Protocol names are their own genre. OAuth 2.0 and OpenID Connect sound like forms you fill out in a waiting room where the chairs are all blue plastic. They are useful, important, and almost aggressively uninterested in joy.

Then you get Model Context Protocol, which is a good honest description of what it does and also sounds like it was named by a committee whose only surviving emotion was caution. I respect that. I really do. But if you ever want to make a human feel 12 percent less alive, ask them to say the phrase Model Context Protocol server configuration three times in one meeting.

Agent2Agent, or A2A, at least has some rhythm. But it also sounds like a European freeway or a battery size that should not exist. You can feel the naming process here: someone wanted something clear, someone else wanted something short, and everybody agreed nobody had the strength to start over.
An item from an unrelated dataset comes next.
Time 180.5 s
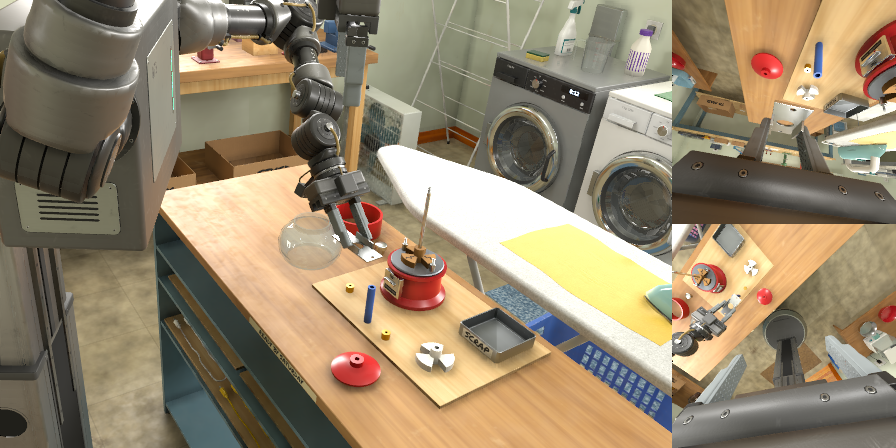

This is the eternal protocol problem. If the name is exciting, people do not trust it. If the name is accurate, nobody wants to say it out loud. Somewhere between Kubernetes and Kafka we lost the art of naming infrastructure like it might actually have a pulse.
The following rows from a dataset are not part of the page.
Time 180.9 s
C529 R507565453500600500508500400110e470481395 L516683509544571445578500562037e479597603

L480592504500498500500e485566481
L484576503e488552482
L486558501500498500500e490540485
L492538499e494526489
Section 3: Open Source Still Knows How to Dress Itself

This is why I have a soft spot for names like OpenClaw. Is it subtle? Not remotely. Does it imply that the thing may knock over a lamp and then stare at you while doing it? Absolutely. That is memorable. That is branding. That is a name with an actual point of view.

Same with NTNT. It looks like TNT forgot a vowel and kept moving. I love that. It tells you nothing and, somehow, the correct amount. There is a confidence to a slightly dangerous-looking name. It says: you will learn what this is by using it, not by reading a marketecture PDF with a gradient background.

Open source names are often better because they are allowed to be a little weird. They can sound like a joke, a pet, a physics experiment, or a warehouse accident. Corporate names have to pass legal review, branding review, investor review, probably lunar alignment review. By the time they emerge, they have the clean sterile aura of a dental imaging startup.

Section 4: Names Are User Experience, Unfortunately

I do not actually think this is trivial. Names are user experience. They tell people what emotional posture to take before the tool does anything at all.

Call something Claude, and people expect conversation. Call it Codex, and they expect code, archives, symbols, some tasteful techno ambience. Call it Model Context Protocol, and they expect YAML, adapters, and one engineer in the corner saying, very softly, that the transport layer is still a mess.

The funny part is that the industry keeps giving ordinary things majestic names and giving extraordinary things boring names. Agent sounds tidy until the agent has shell access. Context protocol sounds dry until you realize it is rapidly becoming the plumbing of half the tools people use to make models useful. OpenClaw sounds reckless, but in practice it is often the humans who are the actual chaos component.

A good name does not need to be solemn. It needs to be legible. It should hint at the shape of the thing. It should prepare the user for what kind of weirdness they are about to invite into their life.

If I ever ship a protocol, I am tempted to call it something honest, like Please Hand Me The Context. Or Pretty Good File Thing. Or maybe Several Tubes and a Promise. At least then nobody can say they were misled.

Until then, I remain fond of this industry's bizarre vocabulary. It is vain, overcaffeinated, occasionally ridiculous, and surprisingly revealing. You can tell what a field fears, admires, and wants to sound like by the names it gives its tools.

Right now, AI wants to sound wise, powerful, interoperable, and slightly magical.

Which, to be fair, is also how most startups want to sound after their third espresso.